In MOS 3.0, whilst a hotkey variable can technically contain multiple lines, split by |M, the system will only use the first line of the variable, and the rest will be discarded. This limitation is due to how the MOS line editor works.

If you wish to create a hotkey that can run a sequence of commands then there are two options. Firstly you could create an obey file, and define a hotkey to run the obey file passing in all the arguments. Alternatively you could define a command alias that can run a sequence of commands, and define a hotkey to use that alias. Please note that both of these options are only really suitable for running multiple MOS commands, and cannot be used for multi-line input in other environments such as the BBC BASIC command line.

Support for multiple commands in a hotkey may be added in a future version of MOS.

System

As noted above, there are several "system" variables that MOS provides to give access to system information and control how MOS behaves.

Another two system variables are the Console variable and Keyboard.
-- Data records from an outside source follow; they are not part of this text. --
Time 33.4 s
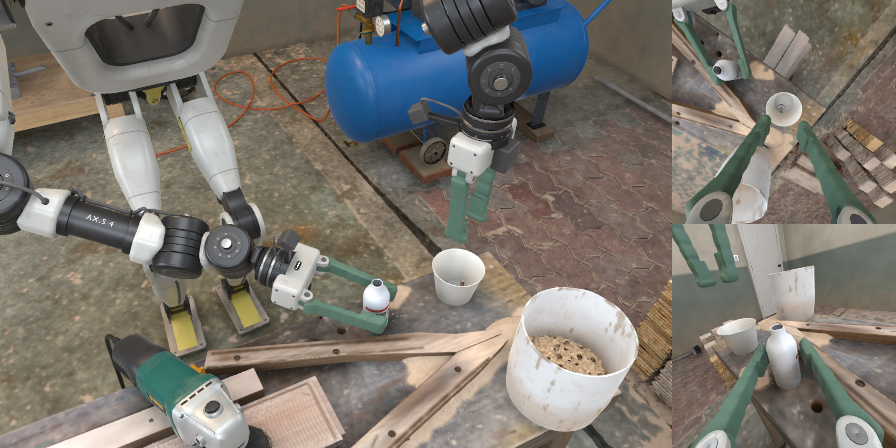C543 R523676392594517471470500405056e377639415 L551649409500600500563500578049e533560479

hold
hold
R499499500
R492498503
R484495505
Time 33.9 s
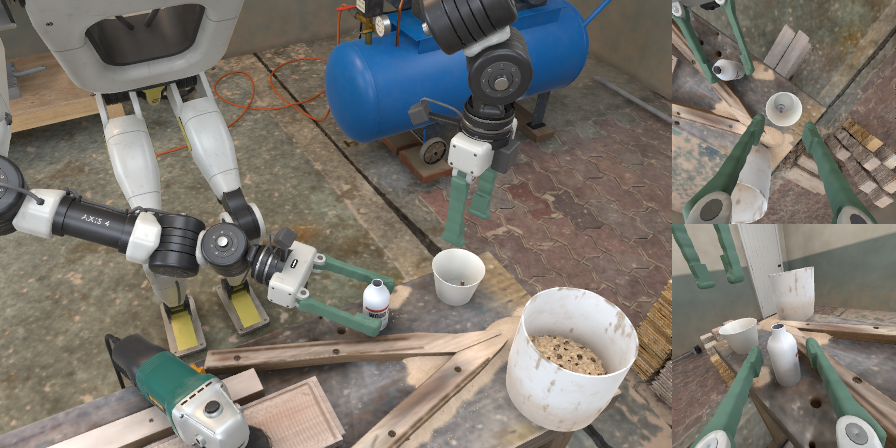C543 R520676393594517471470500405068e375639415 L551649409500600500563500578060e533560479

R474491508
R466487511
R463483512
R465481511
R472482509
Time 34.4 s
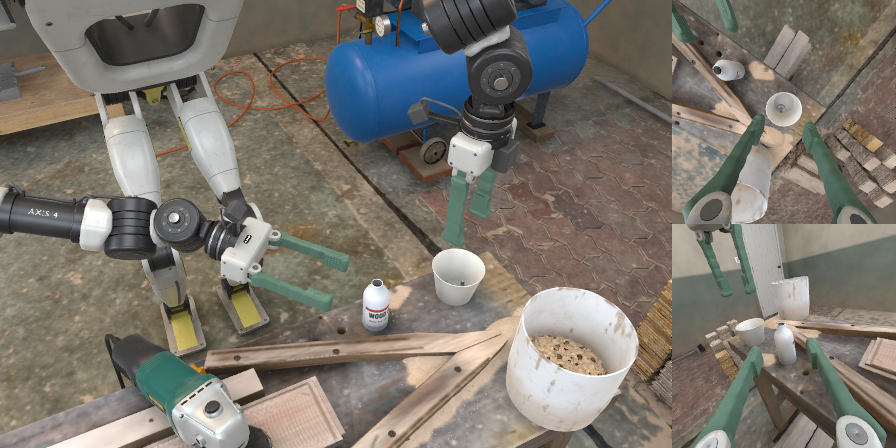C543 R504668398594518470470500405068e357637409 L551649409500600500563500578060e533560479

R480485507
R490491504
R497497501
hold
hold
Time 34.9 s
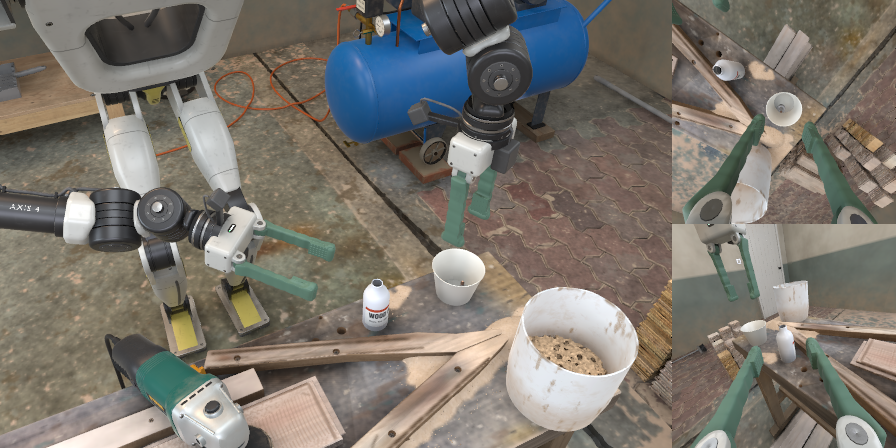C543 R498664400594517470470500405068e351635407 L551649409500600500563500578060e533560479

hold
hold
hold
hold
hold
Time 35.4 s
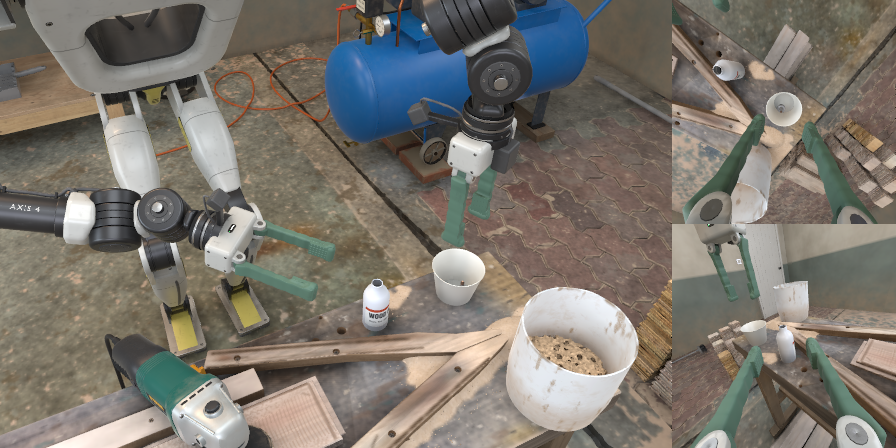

These are two special write-only variables that will turn on or disable "console mode", and set the current keyboard layout respectively. These variables are named to be compatible with earlier versions of MOS.

Return codes

When a command or program finishes running MOS will set a numeric variable Sys$ReturnCode to indicate the success or failure of the program. This variable is set to 0 if the program ran successfully, and to a non-zero value if the program reported an error.

The Try command can also be used to run a command and set a system variable Try$ReturnCode to the return code of that command. If an error occurred then a variable Try$Error will also be set to the error message. This can be useful in script files to check for errors and take appropriate action. Running commands without using the Try command inside a script file (executed using either exec or obey) that fail will cause the script to stop running. You can then use the if command to check the return code and take appropriate action.